More information about the management of root phosphite levels can be found on the Avocados Australia Best Practice Resource. Included in this is the name and contact of the root testing laboratory that exclusively does avocado root phosphite testing.
Research currently is aimed at finding additional ways of controlling root rot, which are generally complimentary to the current main practice of using phosphonate sprays. Thus, they will likely not make phosphonate spraying obsolete, and have no reason to as phosphonate sprays are extremely effective and will remain effective for a long time.
The second form of chemical control is the calcium ion Ca2+ which acts as a mild fungicide. There are two main sources of it: from calcium nitrate fertiliser and from applications of gypsum (calcium sulfate dihydrate). Ken Pegg, the creator of the Pegg wheel recommends 20g/m2 of gypsum every two months.
Mulch is recommended for phytophthora management.

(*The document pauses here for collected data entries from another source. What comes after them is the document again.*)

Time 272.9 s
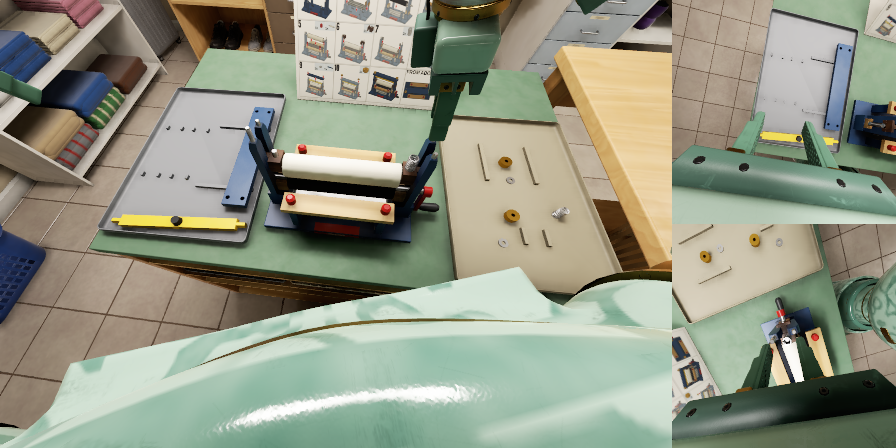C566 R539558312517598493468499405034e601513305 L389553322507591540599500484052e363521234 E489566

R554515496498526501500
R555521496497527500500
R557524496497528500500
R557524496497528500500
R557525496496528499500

The reasons for doing so are two-fold: mulch minimises root stress, and the detritivore organisms that live in mulch release cellulases which destroy the phytophthora root rot organism. Most kinds of mulch are acceptable; woody mulch, straw, compost. The important part about using mulch is to ensure the carbon to nitrogen ratio is suitable to minimise nitrogen drawdown. For example an application of unaged woody mulch to an avocado orchard a few years ago resulted in very sick yellow trees heavily deficient in nitrogen.

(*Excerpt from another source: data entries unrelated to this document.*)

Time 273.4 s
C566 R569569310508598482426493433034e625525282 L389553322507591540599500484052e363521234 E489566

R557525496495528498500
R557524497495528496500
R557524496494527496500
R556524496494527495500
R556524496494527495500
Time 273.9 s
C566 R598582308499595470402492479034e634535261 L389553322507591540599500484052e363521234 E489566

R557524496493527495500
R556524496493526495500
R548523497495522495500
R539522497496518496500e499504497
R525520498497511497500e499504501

Fallen branches and pruning’s are best mulched and placed under the drip line. Mulches to avoid are those that carry the risk of introducing disease. From a WA perspective there is less chance of this, but as an example, in some avocado growing regions abundant peanut straw is avoided by avocado growers as it can carry verticillium wilt into the orchard.

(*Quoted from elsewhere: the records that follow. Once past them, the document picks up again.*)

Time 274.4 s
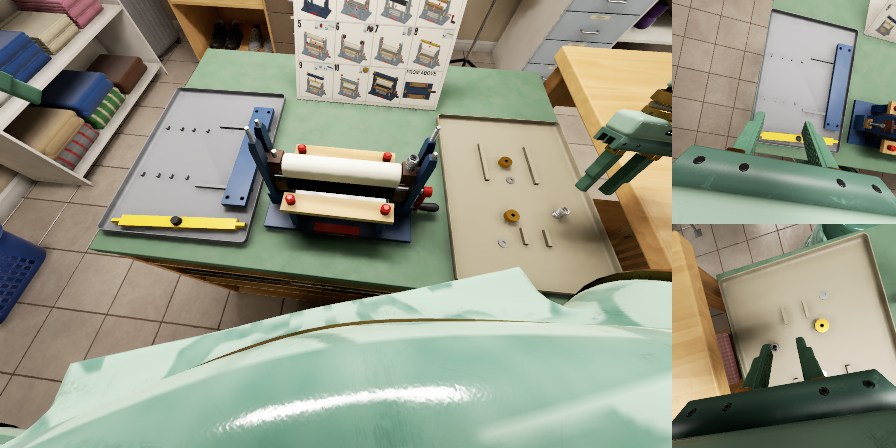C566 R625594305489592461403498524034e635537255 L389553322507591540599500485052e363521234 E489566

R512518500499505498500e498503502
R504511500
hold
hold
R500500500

Organic matter is likely more important than most people actually treat it as. Before the development of phosphite treatments in the early 1980’s research in 1974 by Broadbent and Baker found that soils with very high levels of organic matter found in an avocado orchard were very suppressive to phytophthora. The mechanism was the one described above, where detritivores living in the organic matter rich soil directly inhibit the phytophthora organism. When the suppressive soil was steam treated to kill all soil organisms the phytophthora grew uninhibited in the soil, until the soil microorganism recovered after 6 weeks in some of the steam treatments.
For those curious to know how the soil was created but lacking the time to find the research themselves a summary of the process is as follows: for two years before the avocados were planted cover crops were grown and disced in with chicken manure, dolomite (a mixture of calcium carbonate and magnesium carbonate) and superphosphate. The dolomite is similar to gypsum in that it supplies calcium ions. After planting cover crops were grown and cut with the cut material being deposited near to the base of the tree (but not directly up to the trunk). Cover crops of lab lab and maize were grown in the summer and disced in before maturity and lupins were grown in the winter and also disced in before maturity. Chicken manure was applied twice a year at 4.5 tonnes per ha per application. Dolomite was also applied whenever the soil pH went below 6.
Calcium ions provided through calcium nitrate have a mild antifungal effect. Ammonium ions similarly are deadly to phytophthora root rot, unfortunately they are also toxic to avocado feeder roots so are best avoided on growing orchards. On new orchard land an ammonium ‘wipe-out’ can be created by mixing a fresh manure into the planting area six months before planting. Any manure will do, as long as it is fresh and affordable.